BRIGHTON — City officials are working to implement a program that would help customers in the most exceptional of circumstances pay their utility bills.
Utilities Director Jim Landeck told council they are considering a round up program for 2014 that would assist customers during a time of financial hardship. The program, inspired by United Power’s roundup program, would ask customers who are able, to round up to the nearest dollar on their utility bills or to include a donation in their bill in order to help those experiencing a financial hardship.
“The need is definitely there. We do have some hardship situations where there has been sudden medical or severe injury to a paying customer, a family member who is the wage earner of the household and short-term lapse in the ability to pay bills,” Landeck said, adding that things return to normal for these folks once they get past their hardship.
According to Landeck, more than 500 — or about 6 percent — of utility customers approach the city each year claiming to have a financial hardship. He said through the efforts of the clerical staff, they are able to reduce that number to 50 to 60 customers a month that end up in a utility shut-off situation.
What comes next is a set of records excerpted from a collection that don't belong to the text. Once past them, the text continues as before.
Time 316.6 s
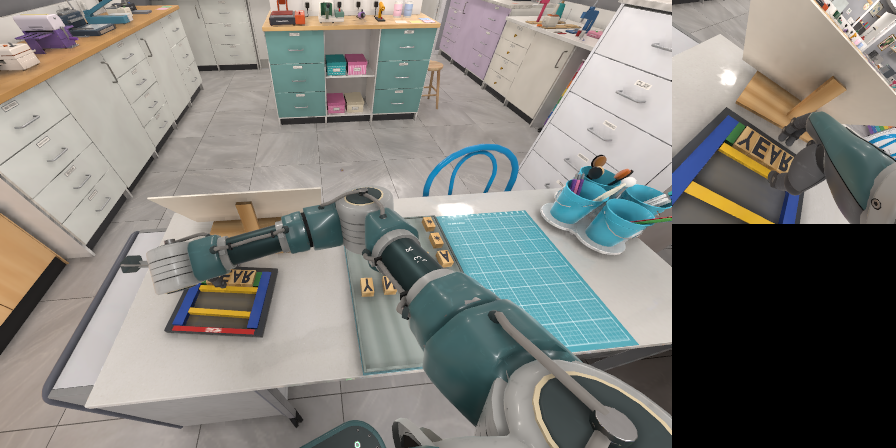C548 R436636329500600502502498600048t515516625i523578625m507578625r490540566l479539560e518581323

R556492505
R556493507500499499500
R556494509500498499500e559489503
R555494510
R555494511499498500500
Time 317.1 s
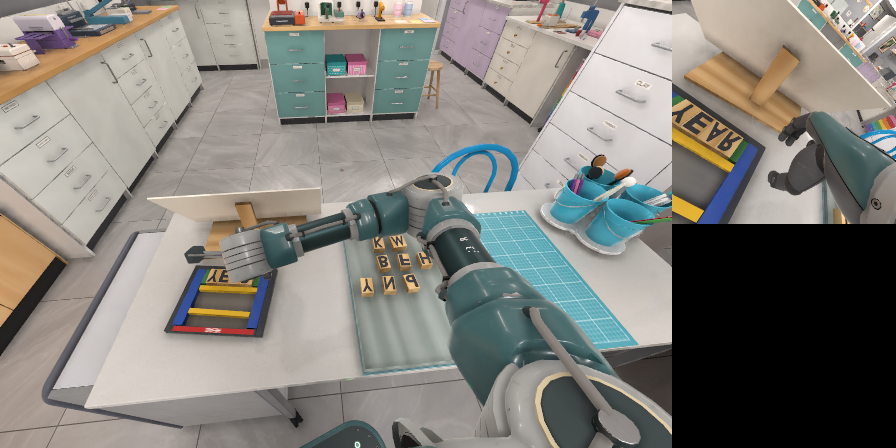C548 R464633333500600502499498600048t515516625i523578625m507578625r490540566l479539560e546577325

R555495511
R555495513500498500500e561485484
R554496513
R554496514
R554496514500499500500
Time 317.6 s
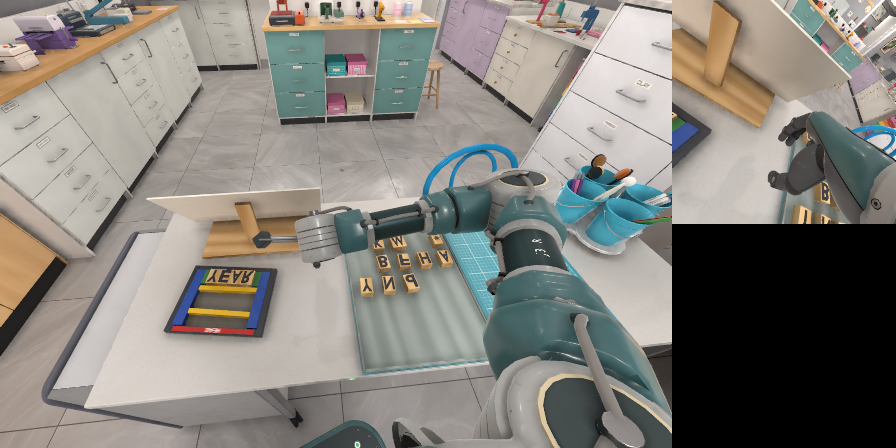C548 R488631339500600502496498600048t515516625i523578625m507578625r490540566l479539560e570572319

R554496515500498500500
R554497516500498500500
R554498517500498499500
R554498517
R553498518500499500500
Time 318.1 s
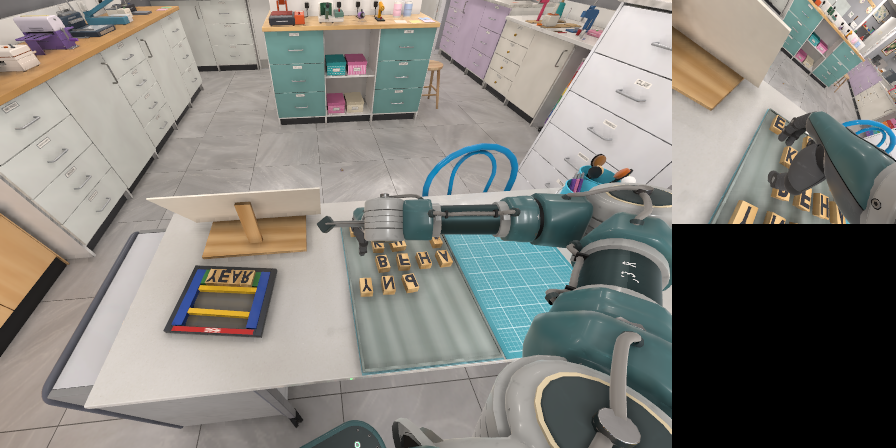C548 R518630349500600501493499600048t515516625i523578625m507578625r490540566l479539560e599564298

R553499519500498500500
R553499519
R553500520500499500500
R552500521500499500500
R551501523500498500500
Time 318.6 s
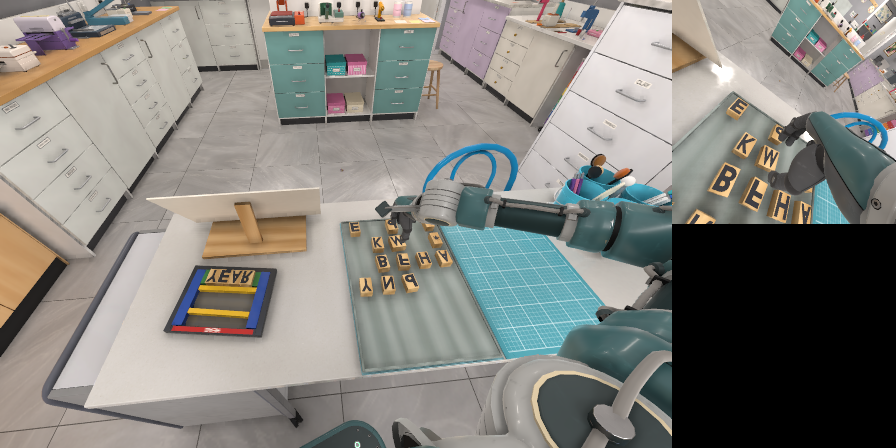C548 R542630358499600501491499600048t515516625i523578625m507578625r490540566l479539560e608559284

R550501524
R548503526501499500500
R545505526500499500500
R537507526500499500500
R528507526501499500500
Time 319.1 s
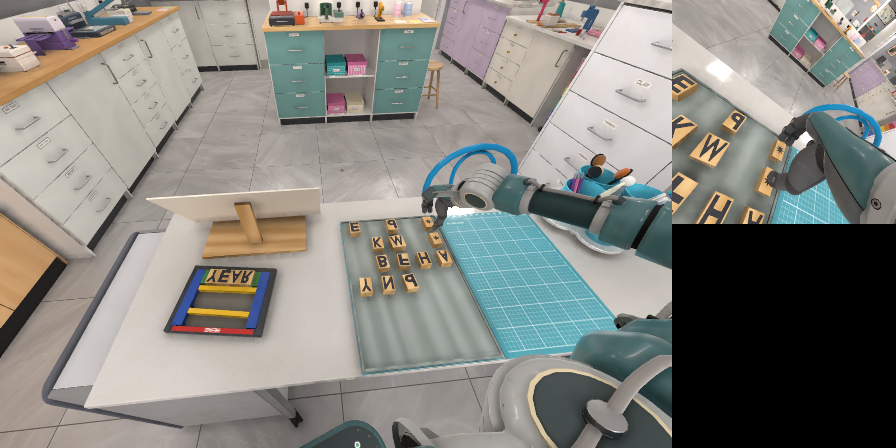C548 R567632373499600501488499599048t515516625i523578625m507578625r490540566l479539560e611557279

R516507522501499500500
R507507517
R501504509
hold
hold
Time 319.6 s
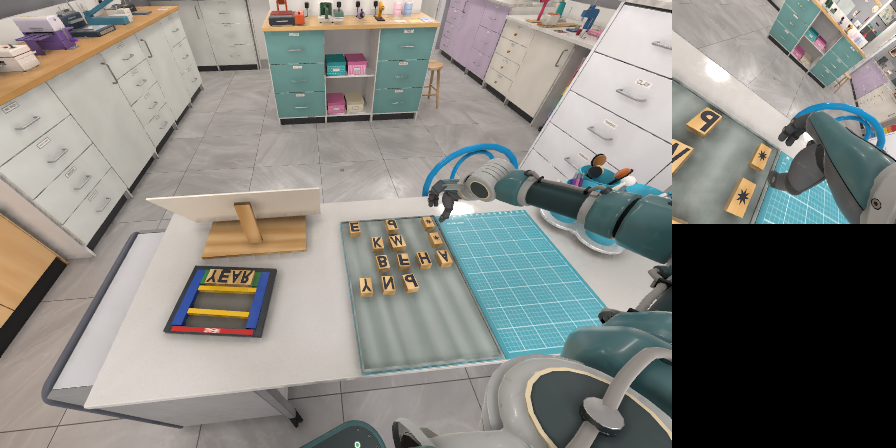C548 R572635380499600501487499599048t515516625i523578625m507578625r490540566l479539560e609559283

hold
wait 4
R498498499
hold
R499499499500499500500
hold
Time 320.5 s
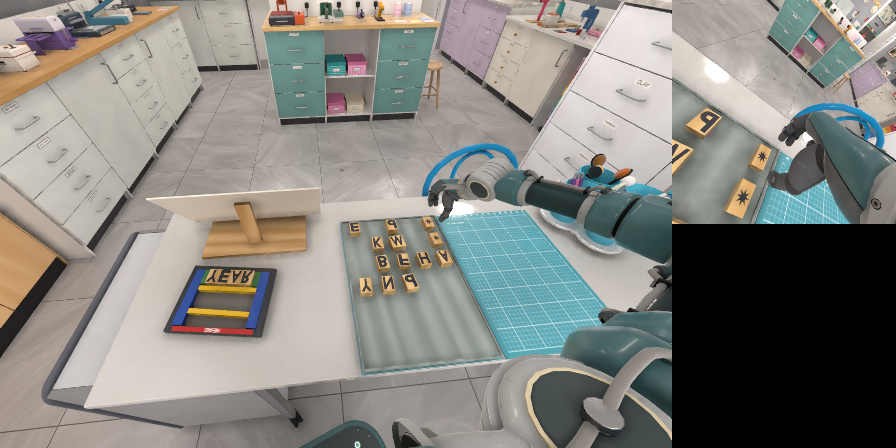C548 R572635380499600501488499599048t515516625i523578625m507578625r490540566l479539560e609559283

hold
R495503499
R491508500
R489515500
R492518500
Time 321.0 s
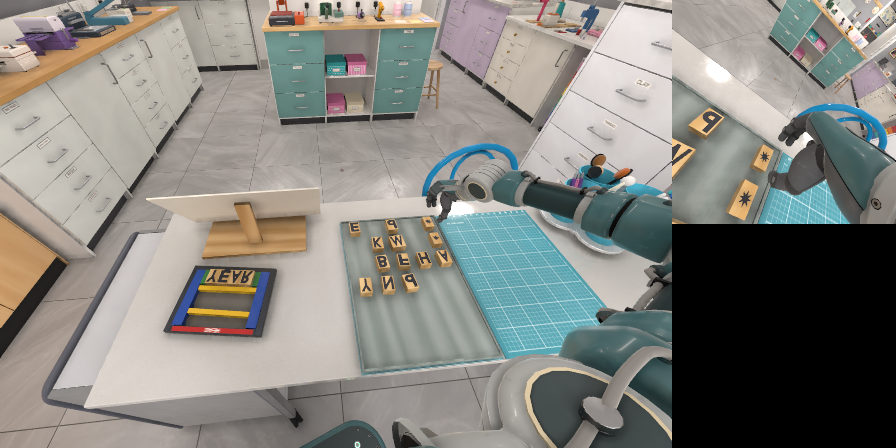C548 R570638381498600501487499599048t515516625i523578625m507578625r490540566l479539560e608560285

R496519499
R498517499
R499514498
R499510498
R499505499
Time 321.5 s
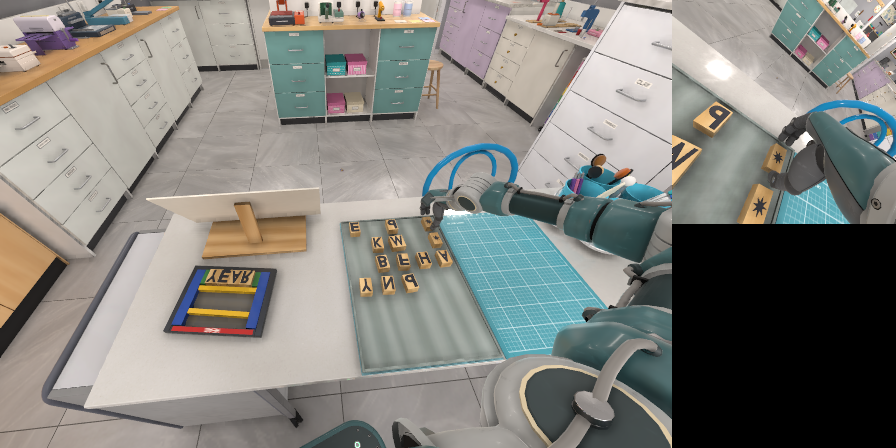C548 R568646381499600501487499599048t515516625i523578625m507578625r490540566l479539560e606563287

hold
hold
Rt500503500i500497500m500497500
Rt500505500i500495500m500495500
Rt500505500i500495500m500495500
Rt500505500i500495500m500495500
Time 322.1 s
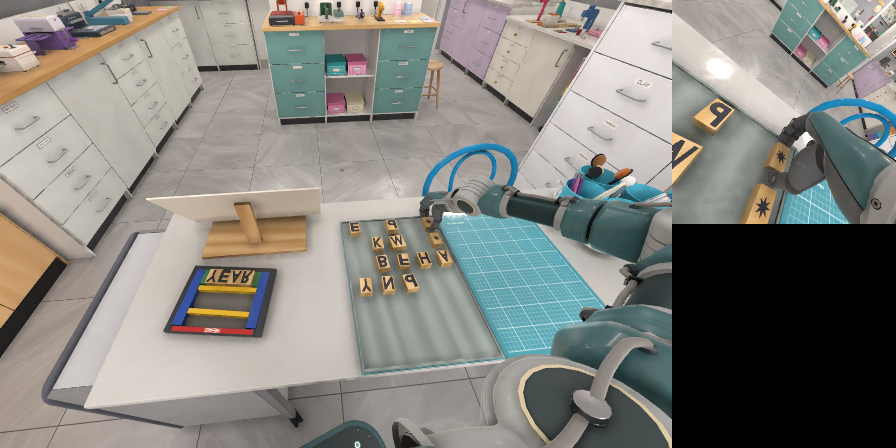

Landeck estimates the city would be able to raise $1,100 if 20 percent of utility customers participate — enough to help 36 customers a year. He said those in severe need of financial assistance, who are delinquent one month or more, run up an average bill of $300. Because there is a small number of people who actually experience a sudden financial hardship situation, Landeck said the city would be able to recognize it, and that customer service staff would make the recommendations.
To be eligible for the program, the customers would have to been a customer for at least a year and demonstrate meaningful use of the city’s water in the past as well as adherence to the city’s drought restrictions. Assistance would be limited to one time and a maximum of $300 would be applied to their account.
He is anticipating the program would be up and running by late spring 2014 and said there is about $2,500 form the 2012 fund balance that would help get the program started.